A critical step in IS signal transduction is recruitment of the transmembrane adaptor molecule linker for activated T cells (LAT) to the synaptic membrane. While many questions remain regarding the trafficking of LAT to the IS, it is well documented that upon TCR/antigen binding, LAT translocates to the IS where it is phosphorylated by the tyrosine kinase ZAP70.^3-5^ The phosphorylated tyrosines serve as binding sites for signaling molecules forming the multimolecular complex known as the “LAT signalosome”.^6^ This complex brings effector molecules into contact to drive proximal TCR signaling and the subsequent T cell response. Loss of LAT expression or mutation of key tyrosine phosphorylation sites results in the misregulation of T cells in animal models.^7-10^
In its canonical role, the phosphoinositide 3-kinase (PI3K)-related kinase DNA-dependent protein kinase catalytic subunit (DNA-PKcs), along with family members ATM and ATR, functions in the nucleus as a double-strand DNA damage repair (DDR) kinase to promote non-homologous end-joining.^11,12^ It was originally linked to the developing immune system when mice with a severe combined immunodeficiency (SCID) phenotype, characterized by deficiencies in mature T and B cells, were discovered to harbor DNA-PKcs loss-of-function mutations.^13-16^ This defect is attributed to DNA-PKcs’s role in V(D)J recombination, which promotes B and TCR diversity.
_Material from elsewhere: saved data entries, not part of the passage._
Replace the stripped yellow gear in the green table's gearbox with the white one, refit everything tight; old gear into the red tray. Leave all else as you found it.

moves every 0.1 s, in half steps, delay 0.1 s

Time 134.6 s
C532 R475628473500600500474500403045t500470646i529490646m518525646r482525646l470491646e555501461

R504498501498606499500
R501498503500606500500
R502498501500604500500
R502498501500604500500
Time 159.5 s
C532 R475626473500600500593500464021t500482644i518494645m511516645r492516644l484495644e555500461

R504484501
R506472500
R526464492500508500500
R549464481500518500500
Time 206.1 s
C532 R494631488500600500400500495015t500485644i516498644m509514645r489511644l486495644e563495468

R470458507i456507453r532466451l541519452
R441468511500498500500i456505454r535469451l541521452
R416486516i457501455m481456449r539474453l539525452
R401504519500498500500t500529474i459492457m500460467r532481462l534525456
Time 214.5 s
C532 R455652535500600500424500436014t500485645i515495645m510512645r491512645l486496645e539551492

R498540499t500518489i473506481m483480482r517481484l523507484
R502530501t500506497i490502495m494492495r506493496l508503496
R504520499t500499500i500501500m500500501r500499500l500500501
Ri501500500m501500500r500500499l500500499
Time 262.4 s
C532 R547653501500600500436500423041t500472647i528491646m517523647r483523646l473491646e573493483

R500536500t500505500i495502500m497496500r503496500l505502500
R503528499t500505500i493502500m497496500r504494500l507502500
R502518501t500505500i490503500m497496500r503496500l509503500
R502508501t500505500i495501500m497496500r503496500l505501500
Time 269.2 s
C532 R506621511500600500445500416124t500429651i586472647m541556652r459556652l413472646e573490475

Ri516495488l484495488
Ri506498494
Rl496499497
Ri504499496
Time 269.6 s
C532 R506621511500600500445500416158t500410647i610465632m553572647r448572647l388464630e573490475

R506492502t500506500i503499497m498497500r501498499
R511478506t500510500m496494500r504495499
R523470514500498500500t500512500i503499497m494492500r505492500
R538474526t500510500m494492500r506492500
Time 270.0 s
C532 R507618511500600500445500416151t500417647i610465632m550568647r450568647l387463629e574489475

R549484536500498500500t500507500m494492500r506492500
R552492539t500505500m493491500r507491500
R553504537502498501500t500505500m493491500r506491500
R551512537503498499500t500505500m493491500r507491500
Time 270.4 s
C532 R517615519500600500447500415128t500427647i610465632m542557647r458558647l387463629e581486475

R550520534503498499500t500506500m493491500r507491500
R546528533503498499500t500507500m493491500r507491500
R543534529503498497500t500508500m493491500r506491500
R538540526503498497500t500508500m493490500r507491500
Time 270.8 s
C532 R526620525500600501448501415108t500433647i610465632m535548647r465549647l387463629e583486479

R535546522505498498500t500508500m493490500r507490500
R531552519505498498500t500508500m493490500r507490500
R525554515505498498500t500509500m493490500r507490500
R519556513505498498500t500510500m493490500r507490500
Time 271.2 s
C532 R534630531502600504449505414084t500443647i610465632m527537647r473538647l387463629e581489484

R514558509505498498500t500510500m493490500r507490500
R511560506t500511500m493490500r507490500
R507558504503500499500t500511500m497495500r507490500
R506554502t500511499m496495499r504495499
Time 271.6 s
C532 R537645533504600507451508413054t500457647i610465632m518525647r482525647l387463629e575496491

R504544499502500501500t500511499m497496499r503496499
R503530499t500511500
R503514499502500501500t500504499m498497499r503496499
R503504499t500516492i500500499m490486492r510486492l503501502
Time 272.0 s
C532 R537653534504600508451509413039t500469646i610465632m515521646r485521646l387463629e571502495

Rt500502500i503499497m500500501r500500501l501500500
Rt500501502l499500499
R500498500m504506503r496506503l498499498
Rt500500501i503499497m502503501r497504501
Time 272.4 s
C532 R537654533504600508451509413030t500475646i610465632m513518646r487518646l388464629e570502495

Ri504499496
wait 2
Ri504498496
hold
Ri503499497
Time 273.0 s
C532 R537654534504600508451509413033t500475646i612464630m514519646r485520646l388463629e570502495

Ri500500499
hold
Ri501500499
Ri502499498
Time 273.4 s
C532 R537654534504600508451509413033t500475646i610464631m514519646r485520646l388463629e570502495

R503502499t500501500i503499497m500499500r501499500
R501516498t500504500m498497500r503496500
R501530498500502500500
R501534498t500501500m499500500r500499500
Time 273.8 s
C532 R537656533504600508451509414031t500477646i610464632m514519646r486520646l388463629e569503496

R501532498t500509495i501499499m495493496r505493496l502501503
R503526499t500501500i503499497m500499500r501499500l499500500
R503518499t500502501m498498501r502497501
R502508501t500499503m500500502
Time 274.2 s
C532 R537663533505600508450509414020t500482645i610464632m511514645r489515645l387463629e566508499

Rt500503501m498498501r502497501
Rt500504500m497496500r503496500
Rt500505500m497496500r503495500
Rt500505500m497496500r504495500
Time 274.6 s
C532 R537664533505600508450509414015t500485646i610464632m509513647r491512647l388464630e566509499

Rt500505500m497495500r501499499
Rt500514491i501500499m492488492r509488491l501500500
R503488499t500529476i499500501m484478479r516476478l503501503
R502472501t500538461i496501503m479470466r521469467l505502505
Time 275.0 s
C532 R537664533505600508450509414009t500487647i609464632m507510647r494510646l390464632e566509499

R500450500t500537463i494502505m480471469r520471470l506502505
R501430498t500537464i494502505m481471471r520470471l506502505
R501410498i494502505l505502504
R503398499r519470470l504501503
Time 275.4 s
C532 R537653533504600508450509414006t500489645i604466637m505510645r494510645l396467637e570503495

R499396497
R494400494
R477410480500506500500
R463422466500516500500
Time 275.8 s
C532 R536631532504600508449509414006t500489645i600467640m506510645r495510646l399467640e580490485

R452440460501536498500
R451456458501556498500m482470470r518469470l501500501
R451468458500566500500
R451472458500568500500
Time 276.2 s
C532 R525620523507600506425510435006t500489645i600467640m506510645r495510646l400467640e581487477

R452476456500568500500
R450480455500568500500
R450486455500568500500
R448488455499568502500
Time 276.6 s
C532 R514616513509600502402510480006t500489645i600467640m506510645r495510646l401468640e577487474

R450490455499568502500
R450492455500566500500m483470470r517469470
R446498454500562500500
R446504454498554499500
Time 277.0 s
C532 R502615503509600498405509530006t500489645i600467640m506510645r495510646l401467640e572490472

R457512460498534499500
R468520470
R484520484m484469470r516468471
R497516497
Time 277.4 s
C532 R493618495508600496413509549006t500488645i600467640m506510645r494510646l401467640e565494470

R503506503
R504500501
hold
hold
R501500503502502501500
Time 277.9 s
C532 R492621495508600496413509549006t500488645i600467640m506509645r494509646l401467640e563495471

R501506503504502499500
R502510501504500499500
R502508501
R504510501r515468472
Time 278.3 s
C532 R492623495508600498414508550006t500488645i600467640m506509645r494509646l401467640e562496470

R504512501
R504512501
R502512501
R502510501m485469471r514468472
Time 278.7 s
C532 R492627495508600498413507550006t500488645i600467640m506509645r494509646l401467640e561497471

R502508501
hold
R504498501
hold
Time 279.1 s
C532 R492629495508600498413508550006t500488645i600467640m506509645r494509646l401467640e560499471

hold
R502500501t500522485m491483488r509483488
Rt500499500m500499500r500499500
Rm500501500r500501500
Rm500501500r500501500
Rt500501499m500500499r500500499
Though less characterized, DNA-PKcs also functions in mature immune cells independent of its role in DDR. For instance, DNA-PKcs is required for Toll-like receptor 9 (TLR9) signaling and interferon (IFN)-α/β production in dendritic cells, functioning as a viral DNA sensor and supporting efficient antigen presentation to drive a T helper (Th)2-mediated response.^17,18^ DNA-PKcs also regulates the differentiation of CD4^+^ T cells into Th1 and Th2 subtypes by altering the expression of Gata3 and T-bet.^19^ Additionally, DNA-PKcs, in conjunction with the KU complex expressed in the cytoplasm of aging CD4^+^ T cells, acts as a sensor for accumulated cytoplasmic DNA, resulting in heightened T cell activation.^20^ Here, we provide further evidence that DNA-PKcs is a critical component of the adaptive immune response and suggest a mechanism by which it impacts CD4^+^ and CD8^+^ T cell function. Here, we demonstrate that upon T cell activation, DNA-PKcs physically interacts with LAT and is required for LAT localization to the IS. We identified two serines within LAT, S224 and S241, that are phosphorylated by DNA-PKcs and are critical for LAT tyrosine phosphorylation and IL-2 and IFN-γ production. Using unique transgenic mouse models designed to delete DNA-PKcs expression specifically within mature CD4^+^ or CD8^+^ T cells, we show that loss of DNA-PKcs results in T cells unable to control tumor growth or induce allogeneic transplant graft rejection. These data highlight a mechanism influencing T cell responses with potential therapeutic application for immune-related diseases.
RESULTS
T cell activation uniquely activates DNA-PKcs in the cytoplasm
The function of DNA-PKcs within the cytoplasm of T cells remains poorly understood. Using cell fractionation and laser confocal microscopy (LSCM), we demonstrate that upon activation of human Jurkat T cells with αCD3/CD28, active DNA-PKcs, indicated by the presence of phosphorylated serine 2056 (pDNA-PKcs), is specifically elevated within the cytoplasm (Figures 1A-1C).^21,22^ Western blot analysis of the cytosolic fractions revealed that when T cells were stimulated with αCD3/CD28 for five minutes and then removed from the stimulus, pDNA-PKcs levels peaked at 15 min and returned to baseline by 45 min (Figures S1A and S1B).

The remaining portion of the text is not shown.